Volumes continue to grow and we have completed the transfer to new larger
offices in Borehamwood to handle ongoing growth. Similarly we have completed the
move to new enlarged premises in Chesterfield and, as a result of rigorous
advance planning, these moves have been handled without any disruption to our
business.

Debts.co.uk is proud of its historic record of paying around 42% to creditors
which the Directors believe to be at the high end of the level of recovery and
well above the benchmarks being suggested. Similarly, current records show in
excess of 90% of our cases completing. In the light of the current debate
regarding dissatisfaction among creditors, we believe our performance will help
us to continue to work in accord with creditors. We have furthermore always put
great emphasis on ensuring that our advertising is fully realistic and not
liable to the type of criticism and complaint being voiced more recently by
certain parties.

We fully support the attempts to bring greater regulation and a transparent
framework into the IVA industry which we believe will work to the advantage of
companies such as Debts.co.uk who already practice to the highest standards.

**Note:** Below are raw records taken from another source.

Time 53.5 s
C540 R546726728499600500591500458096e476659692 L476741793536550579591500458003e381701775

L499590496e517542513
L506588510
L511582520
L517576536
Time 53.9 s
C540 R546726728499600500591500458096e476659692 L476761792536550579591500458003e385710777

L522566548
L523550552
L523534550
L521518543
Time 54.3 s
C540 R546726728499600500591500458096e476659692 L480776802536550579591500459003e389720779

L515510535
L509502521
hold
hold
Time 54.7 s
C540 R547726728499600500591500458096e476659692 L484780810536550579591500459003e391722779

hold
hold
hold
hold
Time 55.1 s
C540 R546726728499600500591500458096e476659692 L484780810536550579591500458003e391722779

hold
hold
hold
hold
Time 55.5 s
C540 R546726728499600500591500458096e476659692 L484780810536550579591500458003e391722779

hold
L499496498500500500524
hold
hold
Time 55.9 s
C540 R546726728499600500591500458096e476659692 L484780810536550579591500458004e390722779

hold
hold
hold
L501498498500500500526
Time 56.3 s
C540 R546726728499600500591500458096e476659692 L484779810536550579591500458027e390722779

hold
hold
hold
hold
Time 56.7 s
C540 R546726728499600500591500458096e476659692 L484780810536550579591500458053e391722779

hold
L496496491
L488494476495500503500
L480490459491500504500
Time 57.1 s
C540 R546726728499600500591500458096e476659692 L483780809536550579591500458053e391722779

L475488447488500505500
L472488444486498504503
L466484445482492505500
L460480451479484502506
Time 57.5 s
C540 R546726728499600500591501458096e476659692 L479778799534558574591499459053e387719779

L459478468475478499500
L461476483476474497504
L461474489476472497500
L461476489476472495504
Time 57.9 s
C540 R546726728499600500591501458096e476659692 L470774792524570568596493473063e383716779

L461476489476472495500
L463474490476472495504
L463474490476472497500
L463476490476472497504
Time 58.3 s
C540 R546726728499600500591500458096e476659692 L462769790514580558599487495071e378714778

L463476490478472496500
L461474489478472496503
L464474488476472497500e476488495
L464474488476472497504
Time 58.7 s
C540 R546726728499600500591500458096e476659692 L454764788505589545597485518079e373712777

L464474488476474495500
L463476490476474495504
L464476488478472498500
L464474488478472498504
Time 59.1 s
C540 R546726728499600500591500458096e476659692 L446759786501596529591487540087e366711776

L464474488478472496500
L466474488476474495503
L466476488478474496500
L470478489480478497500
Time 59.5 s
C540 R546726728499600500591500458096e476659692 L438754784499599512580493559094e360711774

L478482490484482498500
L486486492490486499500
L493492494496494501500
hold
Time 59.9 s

Debts.co.uk can trace its roots back some 13 years and thus the Directors
believe that the Company has considerable experience in reacting to changes in
demand. Debts.co.uk has always been proponents of the offering of a wide range
of potential solutions to debtors, not just IVAs. This gives the Company a
broader and more defensive income spread as well as acting in the best interests
of debtors.

Given the expansion of our facilities in the first half and the continuing
growth we are seeing, our results will show a strong bias towards the second
half. Meanwhile, whilst not currently experiencing any margin pressure, the
economies of scale and efficiencies of our new offices provide a degree of
protection should pricing come under any pressure.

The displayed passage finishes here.